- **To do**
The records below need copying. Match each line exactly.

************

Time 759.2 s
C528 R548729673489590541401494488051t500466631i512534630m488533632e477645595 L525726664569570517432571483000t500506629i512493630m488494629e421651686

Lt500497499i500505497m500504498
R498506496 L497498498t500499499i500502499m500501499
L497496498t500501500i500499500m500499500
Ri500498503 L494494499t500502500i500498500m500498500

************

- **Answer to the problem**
Time 759.2 s
C528 R548729673489590541401494488051t500466631i512534630m488533632e477645595 L525726664569570517432571483000t500506629i512493630m488494629e421651686

Lt500497499i500505497m500504498
R498506496 L497498498t500499499i500502499m500501499
L497496498t500501500i500499500m500499500
Ri500498503 L494494499t500502500i500498500m500498500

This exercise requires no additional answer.